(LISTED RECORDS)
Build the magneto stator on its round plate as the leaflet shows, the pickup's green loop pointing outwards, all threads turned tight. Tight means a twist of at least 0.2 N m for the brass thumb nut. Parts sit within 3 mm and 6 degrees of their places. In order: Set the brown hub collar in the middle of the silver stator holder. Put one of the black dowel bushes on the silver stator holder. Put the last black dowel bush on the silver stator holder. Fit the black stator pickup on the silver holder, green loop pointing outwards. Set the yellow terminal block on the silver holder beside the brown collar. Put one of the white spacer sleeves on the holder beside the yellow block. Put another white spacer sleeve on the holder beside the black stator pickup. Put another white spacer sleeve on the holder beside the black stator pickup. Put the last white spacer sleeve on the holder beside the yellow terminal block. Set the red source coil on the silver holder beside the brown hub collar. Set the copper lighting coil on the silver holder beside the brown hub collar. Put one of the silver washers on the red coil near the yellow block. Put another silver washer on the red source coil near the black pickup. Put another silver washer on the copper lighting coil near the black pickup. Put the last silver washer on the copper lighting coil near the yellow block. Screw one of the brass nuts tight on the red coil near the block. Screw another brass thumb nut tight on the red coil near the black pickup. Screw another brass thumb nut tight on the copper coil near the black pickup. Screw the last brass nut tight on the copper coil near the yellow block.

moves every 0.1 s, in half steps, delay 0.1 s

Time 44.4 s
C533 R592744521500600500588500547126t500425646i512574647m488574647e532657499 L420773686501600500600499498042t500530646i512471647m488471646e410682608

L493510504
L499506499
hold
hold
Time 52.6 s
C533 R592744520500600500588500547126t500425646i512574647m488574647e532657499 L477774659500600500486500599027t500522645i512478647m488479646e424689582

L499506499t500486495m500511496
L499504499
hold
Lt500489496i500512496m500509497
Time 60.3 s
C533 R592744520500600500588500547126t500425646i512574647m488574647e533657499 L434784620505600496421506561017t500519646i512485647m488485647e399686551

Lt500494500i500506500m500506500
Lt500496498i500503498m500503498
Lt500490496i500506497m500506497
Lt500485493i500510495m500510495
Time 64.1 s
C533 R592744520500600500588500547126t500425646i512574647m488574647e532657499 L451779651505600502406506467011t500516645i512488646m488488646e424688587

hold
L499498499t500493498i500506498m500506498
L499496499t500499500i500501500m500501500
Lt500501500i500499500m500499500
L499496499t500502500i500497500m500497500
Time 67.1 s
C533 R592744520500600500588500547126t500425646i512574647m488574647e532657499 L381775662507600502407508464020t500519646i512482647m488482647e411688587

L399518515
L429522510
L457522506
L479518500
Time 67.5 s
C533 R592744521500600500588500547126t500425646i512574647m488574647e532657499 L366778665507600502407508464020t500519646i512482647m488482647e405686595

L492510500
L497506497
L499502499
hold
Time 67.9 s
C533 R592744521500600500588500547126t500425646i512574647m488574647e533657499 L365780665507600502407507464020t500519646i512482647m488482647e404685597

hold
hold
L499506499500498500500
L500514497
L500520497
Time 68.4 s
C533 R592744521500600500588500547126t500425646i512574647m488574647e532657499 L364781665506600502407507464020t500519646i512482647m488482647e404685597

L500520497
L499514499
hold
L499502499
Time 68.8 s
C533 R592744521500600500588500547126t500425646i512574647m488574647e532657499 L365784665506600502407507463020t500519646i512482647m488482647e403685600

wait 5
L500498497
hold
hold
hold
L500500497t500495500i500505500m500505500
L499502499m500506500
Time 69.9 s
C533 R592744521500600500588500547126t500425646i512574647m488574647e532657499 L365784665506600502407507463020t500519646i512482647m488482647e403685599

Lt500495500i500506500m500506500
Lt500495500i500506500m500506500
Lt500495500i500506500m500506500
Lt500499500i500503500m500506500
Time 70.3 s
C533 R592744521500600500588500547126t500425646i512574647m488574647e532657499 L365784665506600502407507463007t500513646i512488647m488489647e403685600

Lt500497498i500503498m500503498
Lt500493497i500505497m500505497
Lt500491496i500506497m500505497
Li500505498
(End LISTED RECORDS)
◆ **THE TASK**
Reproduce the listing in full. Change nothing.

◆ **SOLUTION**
Build the magneto stator on its round plate as the leaflet shows, the pickup's green loop pointing outwards, all threads turned tight. Tight means a twist of at least 0.2 N m for the brass thumb nut. Parts sit within 3 mm and 6 degrees of their places. In order: Set the brown hub collar in the middle of the silver stator holder. Put one of the black dowel bushes on the silver stator holder. Put the last black dowel bush on the silver stator holder. Fit the black stator pickup on the silver holder, green loop pointing outwards. Set the yellow terminal block on the silver holder beside the brown collar. Put one of the white spacer sleeves on the holder beside the yellow block. Put another white spacer sleeve on the holder beside the black stator pickup. Put another white spacer sleeve on the holder beside the black stator pickup. Put the last white spacer sleeve on the holder beside the yellow terminal block. Set the red source coil on the silver holder beside the brown hub collar. Set the copper lighting coil on the silver holder beside the brown hub collar. Put one of the silver washers on the red coil near the yellow block. Put another silver washer on the red source coil near the black pickup. Put another silver washer on the copper lighting coil near the black pickup. Put the last silver washer on the copper lighting coil near the yellow block. Screw one of the brass nuts tight on the red coil near the block. Screw another brass thumb nut tight on the red coil near the black pickup. Screw another brass thumb nut tight on the copper coil near the black pickup. Screw the last brass nut tight on the copper coil near the yellow block.

moves every 0.1 s, in half steps, delay 0.1 s

Time 44.4 s
C533 R592744521500600500588500547126t500425646i512574647m488574647e532657499 L420773686501600500600499498042t500530646i512471647m488471646e410682608

L493510504
L499506499
hold
hold
Time 52.6 s
C533 R592744520500600500588500547126t500425646i512574647m488574647e532657499 L477774659500600500486500599027t500522645i512478647m488479646e424689582

L499506499t500486495m500511496
L499504499
hold
Lt500489496i500512496m500509497
Time 60.3 s
C533 R592744520500600500588500547126t500425646i512574647m488574647e533657499 L434784620505600496421506561017t500519646i512485647m488485647e399686551

Lt500494500i500506500m500506500
Lt500496498i500503498m500503498
Lt500490496i500506497m500506497
Lt500485493i500510495m500510495
Time 64.1 s
C533 R592744520500600500588500547126t500425646i512574647m488574647e532657499 L451779651505600502406506467011t500516645i512488646m488488646e424688587

hold
L499498499t500493498i500506498m500506498
L499496499t500499500i500501500m500501500
Lt500501500i500499500m500499500
L499496499t500502500i500497500m500497500
Time 67.1 s
C533 R592744520500600500588500547126t500425646i512574647m488574647e532657499 L381775662507600502407508464020t500519646i512482647m488482647e411688587

L399518515
L429522510
L457522506
L479518500
Time 67.5 s
C533 R592744521500600500588500547126t500425646i512574647m488574647e532657499 L366778665507600502407508464020t500519646i512482647m488482647e405686595

L492510500
L497506497
L499502499
hold
Time 67.9 s
C533 R592744521500600500588500547126t500425646i512574647m488574647e533657499 L365780665507600502407507464020t500519646i512482647m488482647e404685597

hold
hold
L499506499500498500500
L500514497
L500520497
Time 68.4 s
C533 R592744521500600500588500547126t500425646i512574647m488574647e532657499 L364781665506600502407507464020t500519646i512482647m488482647e404685597

L500520497
L499514499
hold
L499502499
Time 68.8 s
C533 R592744521500600500588500547126t500425646i512574647m488574647e532657499 L365784665506600502407507463020t500519646i512482647m488482647e403685600

wait 5
L500498497
hold
hold
hold
L500500497t500495500i500505500m500505500
L499502499m500506500
Time 69.9 s
C533 R592744521500600500588500547126t500425646i512574647m488574647e532657499 L365784665506600502407507463020t500519646i512482647m488482647e403685599

Lt500495500i500506500m500506500
Lt500495500i500506500m500506500
Lt500495500i500506500m500506500
Lt500499500i500503500m500506500
Time 70.3 s
C533 R592744521500600500588500547126t500425646i512574647m488574647e532657499 L365784665506600502407507463007t500513646i512488647m488489647e403685600

Lt500497498i500503498m500503498
Lt500493497i500505497m500505497
Lt500491496i500506497m500505497
Li500505498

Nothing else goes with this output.